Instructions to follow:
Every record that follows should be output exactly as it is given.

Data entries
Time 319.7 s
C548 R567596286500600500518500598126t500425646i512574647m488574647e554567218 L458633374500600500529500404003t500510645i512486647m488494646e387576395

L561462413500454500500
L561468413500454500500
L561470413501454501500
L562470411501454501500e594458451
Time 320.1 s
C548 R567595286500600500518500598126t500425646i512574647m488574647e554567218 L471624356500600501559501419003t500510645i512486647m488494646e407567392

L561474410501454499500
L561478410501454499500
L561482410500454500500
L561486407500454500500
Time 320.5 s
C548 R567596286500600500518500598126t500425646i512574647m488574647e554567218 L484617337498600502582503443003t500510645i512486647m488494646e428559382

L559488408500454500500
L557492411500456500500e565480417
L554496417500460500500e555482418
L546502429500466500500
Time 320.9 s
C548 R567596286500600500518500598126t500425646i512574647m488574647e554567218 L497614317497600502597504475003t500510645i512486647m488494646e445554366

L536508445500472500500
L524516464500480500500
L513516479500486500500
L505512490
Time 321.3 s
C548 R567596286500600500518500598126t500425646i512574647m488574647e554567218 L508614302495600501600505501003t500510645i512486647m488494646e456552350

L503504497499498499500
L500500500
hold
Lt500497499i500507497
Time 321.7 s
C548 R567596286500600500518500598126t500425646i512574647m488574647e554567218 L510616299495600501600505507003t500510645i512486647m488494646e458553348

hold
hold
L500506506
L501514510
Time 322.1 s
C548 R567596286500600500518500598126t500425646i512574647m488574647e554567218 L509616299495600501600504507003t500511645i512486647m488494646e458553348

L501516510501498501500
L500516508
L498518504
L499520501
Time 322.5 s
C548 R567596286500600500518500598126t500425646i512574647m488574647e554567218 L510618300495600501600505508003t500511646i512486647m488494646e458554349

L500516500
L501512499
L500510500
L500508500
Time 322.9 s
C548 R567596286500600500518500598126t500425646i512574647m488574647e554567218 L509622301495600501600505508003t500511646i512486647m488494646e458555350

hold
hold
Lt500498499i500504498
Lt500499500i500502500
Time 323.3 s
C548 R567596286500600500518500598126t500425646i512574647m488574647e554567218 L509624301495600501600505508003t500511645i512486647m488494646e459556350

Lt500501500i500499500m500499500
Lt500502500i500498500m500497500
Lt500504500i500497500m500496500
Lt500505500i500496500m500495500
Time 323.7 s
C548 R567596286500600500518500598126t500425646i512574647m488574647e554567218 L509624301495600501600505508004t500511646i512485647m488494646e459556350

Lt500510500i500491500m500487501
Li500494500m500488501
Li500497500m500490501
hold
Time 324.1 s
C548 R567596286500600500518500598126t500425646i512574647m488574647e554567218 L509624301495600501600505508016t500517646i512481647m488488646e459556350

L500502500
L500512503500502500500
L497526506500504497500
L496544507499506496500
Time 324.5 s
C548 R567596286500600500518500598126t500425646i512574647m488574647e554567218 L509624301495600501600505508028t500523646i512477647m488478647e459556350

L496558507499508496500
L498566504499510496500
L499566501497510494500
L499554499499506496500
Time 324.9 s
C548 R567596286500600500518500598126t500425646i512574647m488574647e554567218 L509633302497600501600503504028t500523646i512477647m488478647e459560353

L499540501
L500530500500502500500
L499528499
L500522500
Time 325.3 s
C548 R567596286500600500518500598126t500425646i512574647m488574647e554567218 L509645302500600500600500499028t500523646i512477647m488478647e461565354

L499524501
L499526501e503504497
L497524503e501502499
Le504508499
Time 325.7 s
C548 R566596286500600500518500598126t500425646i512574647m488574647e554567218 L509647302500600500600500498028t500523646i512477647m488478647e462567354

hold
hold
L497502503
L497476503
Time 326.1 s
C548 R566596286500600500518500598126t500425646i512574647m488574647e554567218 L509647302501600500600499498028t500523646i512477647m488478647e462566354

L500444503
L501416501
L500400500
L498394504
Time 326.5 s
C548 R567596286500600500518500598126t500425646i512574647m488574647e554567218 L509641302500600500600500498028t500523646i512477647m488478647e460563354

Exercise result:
Time 319.7 s
C548 R567596286500600500518500598126t500425646i512574647m488574647e554567218 L458633374500600500529500404003t500510645i512486647m488494646e387576395

L561462413500454500500
L561468413500454500500
L561470413501454501500
L562470411501454501500e594458451
Time 320.1 s
C548 R567595286500600500518500598126t500425646i512574647m488574647e554567218 L471624356500600501559501419003t500510645i512486647m488494646e407567392

L561474410501454499500
L561478410501454499500
L561482410500454500500
L561486407500454500500
Time 320.5 s
C548 R567596286500600500518500598126t500425646i512574647m488574647e554567218 L484617337498600502582503443003t500510645i512486647m488494646e428559382

L559488408500454500500
L557492411500456500500e565480417
L554496417500460500500e555482418
L546502429500466500500
Time 320.9 s
C548 R567596286500600500518500598126t500425646i512574647m488574647e554567218 L497614317497600502597504475003t500510645i512486647m488494646e445554366

L536508445500472500500
L524516464500480500500
L513516479500486500500
L505512490
Time 321.3 s
C548 R567596286500600500518500598126t500425646i512574647m488574647e554567218 L508614302495600501600505501003t500510645i512486647m488494646e456552350

L503504497499498499500
L500500500
hold
Lt500497499i500507497
Time 321.7 s
C548 R567596286500600500518500598126t500425646i512574647m488574647e554567218 L510616299495600501600505507003t500510645i512486647m488494646e458553348

hold
hold
L500506506
L501514510
Time 322.1 s
C548 R567596286500600500518500598126t500425646i512574647m488574647e554567218 L509616299495600501600504507003t500511645i512486647m488494646e458553348

L501516510501498501500
L500516508
L498518504
L499520501
Time 322.5 s
C548 R567596286500600500518500598126t500425646i512574647m488574647e554567218 L510618300495600501600505508003t500511646i512486647m488494646e458554349

L500516500
L501512499
L500510500
L500508500
Time 322.9 s
C548 R567596286500600500518500598126t500425646i512574647m488574647e554567218 L509622301495600501600505508003t500511646i512486647m488494646e458555350

hold
hold
Lt500498499i500504498
Lt500499500i500502500
Time 323.3 s
C548 R567596286500600500518500598126t500425646i512574647m488574647e554567218 L509624301495600501600505508003t500511645i512486647m488494646e459556350

Lt500501500i500499500m500499500
Lt500502500i500498500m500497500
Lt500504500i500497500m500496500
Lt500505500i500496500m500495500
Time 323.7 s
C548 R567596286500600500518500598126t500425646i512574647m488574647e554567218 L509624301495600501600505508004t500511646i512485647m488494646e459556350

Lt500510500i500491500m500487501
Li500494500m500488501
Li500497500m500490501
hold
Time 324.1 s
C548 R567596286500600500518500598126t500425646i512574647m488574647e554567218 L509624301495600501600505508016t500517646i512481647m488488646e459556350

L500502500
L500512503500502500500
L497526506500504497500
L496544507499506496500
Time 324.5 s
C548 R567596286500600500518500598126t500425646i512574647m488574647e554567218 L509624301495600501600505508028t500523646i512477647m488478647e459556350

L496558507499508496500
L498566504499510496500
L499566501497510494500
L499554499499506496500
Time 324.9 s
C548 R567596286500600500518500598126t500425646i512574647m488574647e554567218 L509633302497600501600503504028t500523646i512477647m488478647e459560353

L499540501
L500530500500502500500
L499528499
L500522500
Time 325.3 s
C548 R567596286500600500518500598126t500425646i512574647m488574647e554567218 L509645302500600500600500499028t500523646i512477647m488478647e461565354

L499524501
L499526501e503504497
L497524503e501502499
Le504508499
Time 325.7 s
C548 R566596286500600500518500598126t500425646i512574647m488574647e554567218 L509647302500600500600500498028t500523646i512477647m488478647e462567354

hold
hold
L497502503
L497476503
Time 326.1 s
C548 R566596286500600500518500598126t500425646i512574647m488574647e554567218 L509647302501600500600499498028t500523646i512477647m488478647e462566354

L500444503
L501416501
L500400500
L498394504
Time 326.5 s
C548 R567596286500600500518500598126t500425646i512574647m488574647e554567218 L509641302500600500600500498028t500523646i512477647m488478647e460563354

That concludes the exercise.